景雋拿出佩劍,橫在她的面前,他說:“現在悔婚來得及,拿著這把劍找我,我永遠等你。”

“不論多難,我都會想辦法助你擺脫景以安。”

景以安一腳踹過去,“也不照照鏡子看看自己,你到底是個什麼東西?”

“謝家何等名門望族,是你一個寒門學子能肖想的嗎?”

當時,景雋以寒門學子的身份,在謝家學堂讀書,住在那裡,機緣巧合和她投緣,成了她在京城橫行一方的得力小弟,可她從未想過,景雋對她竟有那般心思。

更不曾想,他們相處的一點一滴,現在回憶起來,竟是這般徹骨清晰。

她讓景以安少說兩句,景雋拿著佩劍上前:“收下吧,防身用也好。”

“本王說了,不希望自己的王妃被你這種窮酸秀才惦記,你沒聽到嗎?”長劍出鞘,直抵景雋胸口。

她本想奪過景以安手裡的劍,可景以安反握住了她的手,一推一送,長劍沒入血肉,她呆愣拔出長劍,她只記得,景雋躺在血泊中,問她:“凝凝,我們以前那些,都是假的嗎?”

她記得,當時她說:“我把你當兄弟,沒有其他。

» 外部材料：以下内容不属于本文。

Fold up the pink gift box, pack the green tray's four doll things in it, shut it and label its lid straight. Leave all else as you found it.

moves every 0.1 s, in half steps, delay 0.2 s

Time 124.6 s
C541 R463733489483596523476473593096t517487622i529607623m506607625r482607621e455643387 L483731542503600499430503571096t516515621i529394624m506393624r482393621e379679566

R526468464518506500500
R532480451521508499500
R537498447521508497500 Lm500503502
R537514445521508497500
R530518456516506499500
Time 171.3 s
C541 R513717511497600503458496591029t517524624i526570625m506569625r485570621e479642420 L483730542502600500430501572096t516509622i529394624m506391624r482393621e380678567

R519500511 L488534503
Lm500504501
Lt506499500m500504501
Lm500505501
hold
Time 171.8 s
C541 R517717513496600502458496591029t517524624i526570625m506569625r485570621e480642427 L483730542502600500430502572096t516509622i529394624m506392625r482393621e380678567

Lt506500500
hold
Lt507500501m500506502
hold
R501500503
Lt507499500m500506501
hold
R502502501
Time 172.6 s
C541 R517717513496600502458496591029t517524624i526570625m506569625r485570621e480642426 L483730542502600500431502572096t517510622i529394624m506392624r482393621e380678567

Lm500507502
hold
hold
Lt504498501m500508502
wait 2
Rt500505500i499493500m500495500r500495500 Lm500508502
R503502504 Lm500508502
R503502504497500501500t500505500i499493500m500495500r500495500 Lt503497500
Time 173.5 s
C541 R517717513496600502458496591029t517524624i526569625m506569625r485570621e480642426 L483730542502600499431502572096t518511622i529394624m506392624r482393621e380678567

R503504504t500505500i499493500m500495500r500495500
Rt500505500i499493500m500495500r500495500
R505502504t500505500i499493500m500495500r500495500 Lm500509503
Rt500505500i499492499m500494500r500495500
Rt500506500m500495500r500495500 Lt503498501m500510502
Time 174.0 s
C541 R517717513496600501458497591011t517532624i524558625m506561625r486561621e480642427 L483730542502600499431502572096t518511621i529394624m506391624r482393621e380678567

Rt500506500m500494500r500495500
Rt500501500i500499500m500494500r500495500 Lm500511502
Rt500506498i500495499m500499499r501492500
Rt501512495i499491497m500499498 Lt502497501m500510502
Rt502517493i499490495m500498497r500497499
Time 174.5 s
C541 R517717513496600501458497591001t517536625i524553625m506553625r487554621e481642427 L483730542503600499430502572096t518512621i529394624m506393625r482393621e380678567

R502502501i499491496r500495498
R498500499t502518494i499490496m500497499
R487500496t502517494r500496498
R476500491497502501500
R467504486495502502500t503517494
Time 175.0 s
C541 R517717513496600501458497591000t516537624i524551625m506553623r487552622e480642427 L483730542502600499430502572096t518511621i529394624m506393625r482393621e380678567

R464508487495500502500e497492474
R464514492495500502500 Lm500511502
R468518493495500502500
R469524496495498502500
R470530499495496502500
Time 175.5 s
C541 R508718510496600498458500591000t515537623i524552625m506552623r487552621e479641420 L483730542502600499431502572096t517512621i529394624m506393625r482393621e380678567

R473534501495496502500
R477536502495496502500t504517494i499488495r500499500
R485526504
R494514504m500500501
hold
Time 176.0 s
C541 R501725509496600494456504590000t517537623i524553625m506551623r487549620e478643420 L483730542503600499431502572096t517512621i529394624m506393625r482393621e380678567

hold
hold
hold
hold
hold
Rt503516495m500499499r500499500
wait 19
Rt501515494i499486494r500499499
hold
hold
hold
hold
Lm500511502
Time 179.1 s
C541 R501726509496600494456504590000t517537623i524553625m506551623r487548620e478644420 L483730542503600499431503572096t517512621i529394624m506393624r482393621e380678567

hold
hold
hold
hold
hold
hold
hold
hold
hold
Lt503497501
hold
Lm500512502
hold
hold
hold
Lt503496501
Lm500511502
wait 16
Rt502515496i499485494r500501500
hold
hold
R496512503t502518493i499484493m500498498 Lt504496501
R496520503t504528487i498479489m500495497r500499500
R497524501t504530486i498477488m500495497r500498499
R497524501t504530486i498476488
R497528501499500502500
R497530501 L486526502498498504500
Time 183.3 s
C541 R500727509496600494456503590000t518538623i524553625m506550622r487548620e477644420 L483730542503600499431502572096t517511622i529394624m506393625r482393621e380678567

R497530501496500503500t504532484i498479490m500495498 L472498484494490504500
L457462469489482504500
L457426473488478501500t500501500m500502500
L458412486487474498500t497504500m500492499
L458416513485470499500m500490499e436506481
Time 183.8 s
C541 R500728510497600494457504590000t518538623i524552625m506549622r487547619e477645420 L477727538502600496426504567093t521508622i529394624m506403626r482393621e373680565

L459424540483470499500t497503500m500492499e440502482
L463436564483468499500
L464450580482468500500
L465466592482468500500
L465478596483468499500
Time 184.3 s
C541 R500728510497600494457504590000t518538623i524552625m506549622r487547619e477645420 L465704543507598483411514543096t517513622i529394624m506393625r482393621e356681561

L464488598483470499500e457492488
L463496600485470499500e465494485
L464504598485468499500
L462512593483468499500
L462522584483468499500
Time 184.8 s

”

殊不知,這個沒有,在謝晚凝重生後一語成讖。

當時的沒有,變成了,現在的真的什麼都沒有。

就算景雋深知她是被冤枉的,依舊不願為她解釋一句,哪怕是一個字……都沒有。

謝晚凝從來沒想過,有朝一日,自己會成為自己的替身,永無翻身之地。

趴在榻上,她想到了很多,過往種種在腦海中循回往復,化成她堅持下去的勇氣,還有那麼多沒有彌補——

她不能倒!

“嘖,看來寧公公這身板真好,御前的板子可香?”她轉眸,只見浮萍含笑走來。